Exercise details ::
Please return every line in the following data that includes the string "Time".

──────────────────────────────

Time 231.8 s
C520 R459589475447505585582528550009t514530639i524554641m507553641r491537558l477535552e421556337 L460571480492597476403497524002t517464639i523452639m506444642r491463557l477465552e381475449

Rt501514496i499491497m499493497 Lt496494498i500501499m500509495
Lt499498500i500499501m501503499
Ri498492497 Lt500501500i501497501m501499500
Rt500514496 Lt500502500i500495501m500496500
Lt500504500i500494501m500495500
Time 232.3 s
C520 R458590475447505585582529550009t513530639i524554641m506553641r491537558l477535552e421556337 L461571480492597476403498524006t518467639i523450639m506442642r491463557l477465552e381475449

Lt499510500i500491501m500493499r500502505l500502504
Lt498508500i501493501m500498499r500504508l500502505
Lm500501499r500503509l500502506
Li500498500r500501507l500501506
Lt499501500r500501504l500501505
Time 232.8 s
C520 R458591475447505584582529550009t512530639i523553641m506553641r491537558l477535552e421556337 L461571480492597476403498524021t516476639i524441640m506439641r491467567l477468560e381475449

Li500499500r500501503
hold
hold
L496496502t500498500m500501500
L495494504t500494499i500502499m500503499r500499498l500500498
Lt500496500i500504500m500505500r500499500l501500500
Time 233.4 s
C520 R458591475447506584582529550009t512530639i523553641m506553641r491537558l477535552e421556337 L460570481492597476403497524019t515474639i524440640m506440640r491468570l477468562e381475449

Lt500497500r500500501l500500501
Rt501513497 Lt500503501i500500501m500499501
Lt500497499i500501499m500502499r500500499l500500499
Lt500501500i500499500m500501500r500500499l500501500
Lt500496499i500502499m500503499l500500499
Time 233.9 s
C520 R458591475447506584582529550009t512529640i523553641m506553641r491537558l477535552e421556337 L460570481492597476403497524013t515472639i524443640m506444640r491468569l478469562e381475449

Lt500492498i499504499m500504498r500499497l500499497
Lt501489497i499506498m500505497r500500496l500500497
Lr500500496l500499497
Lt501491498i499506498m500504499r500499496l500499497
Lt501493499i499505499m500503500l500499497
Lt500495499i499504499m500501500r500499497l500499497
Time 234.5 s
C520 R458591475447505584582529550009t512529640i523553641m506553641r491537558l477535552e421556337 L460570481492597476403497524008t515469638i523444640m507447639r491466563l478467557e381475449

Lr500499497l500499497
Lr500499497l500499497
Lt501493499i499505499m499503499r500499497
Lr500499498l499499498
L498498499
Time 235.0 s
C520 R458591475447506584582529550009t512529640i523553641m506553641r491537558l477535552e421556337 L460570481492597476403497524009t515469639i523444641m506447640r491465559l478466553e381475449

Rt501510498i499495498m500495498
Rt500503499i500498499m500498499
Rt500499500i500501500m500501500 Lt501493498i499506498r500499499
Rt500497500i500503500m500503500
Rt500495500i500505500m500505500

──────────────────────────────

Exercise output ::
Time 231.8 s
Time 232.3 s
Time 232.8 s
Time 233.4 s
Time 233.9 s
Time 234.5 s
Time 235.0 s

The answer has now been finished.